La partecipazione delle donne
Secondo gli ultimi dati forniti dalla commissione elettorale sono 68.833.476 i nigeriani che potranno recarsi alle urne. Le donne aventi diritto sono 32.718.943 e in generale costituiscono quasi la metà della popolazione. Alle elezioni del 2003 furono due le donne candidate a presidente. Inoltre, sono due i ministri donne nell’attuale governo (Ngozi Okonjo-Iweala alle Finanze e Diezani Alison-Madueke al Petrolio) e altre ricoprono ruoli di vertice in enti molto influenti (ad esempio (Arunma Oteh Headed, a capo della Commissione anti-corruzione).
I problemi della Nigeria
Dunque l’emergenza in questo Paese, spaccato a metà tra il nord a maggioranza musulmana e il sud a maggioranza cristiana, non riguarda tanto l’accesso delle donne alla vita politica e agli incarichi pubblici. Il vero problema rimanda piuttosto alla campagna del terrore del gruppo islamista Boko Haram e all’evidente incapacità del governo centrale di saper garantire sicurezza e stabilità economica alla Nigeria.
In questo scenario domani i nigeriani si recheranno alle urne dopo che il voto, inizialmente previsto per il 14 febbraio, è stato posticipato per garantire l’agibilità dei seggi negli Stati del nord in cui è più capillare la presenza dei miliziani islamisti. Almeno 360mila uomini, tra soldati e agenti di polizia, e 2mila mezzi sono stati dispiegati dal governo. Mentre dal 25 marzo al giorno del voto i confini nazionali resteranno chiusi. Il tragico ricordo delle elezioni del 2011, le più violente nella storia della Nigeria (800 morti in 3 giorni e 65mila sfollati), d’altronde è ancora vivo. E la minaccia di Boko Haram, che proprio il 25 marzo ha compiuto l’ennesimo disumano sequestro di massa (oltre 400 persone rapite tra donne e bambini nella città di Damasak e almeno 50 morti) non può che preoccupare la popolazione.

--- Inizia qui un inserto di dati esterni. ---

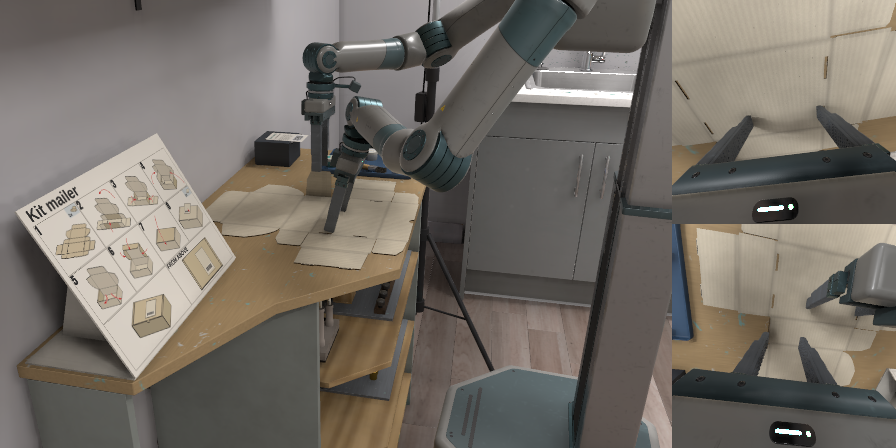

Nonostante siano in pochi in Nigeria ad augurarsi la rielezione di Jonathan, è più probabile che una figura del suo calibro ottenga alla fine i voti necessari per aggiudicarsi un nuovo mandato. A Sonaya, da sempre impegnata in cause giuste, non resterà che la consolazione di aver fatto tutto ciò che le era possibile per dare un futuro diverso a questo Paese.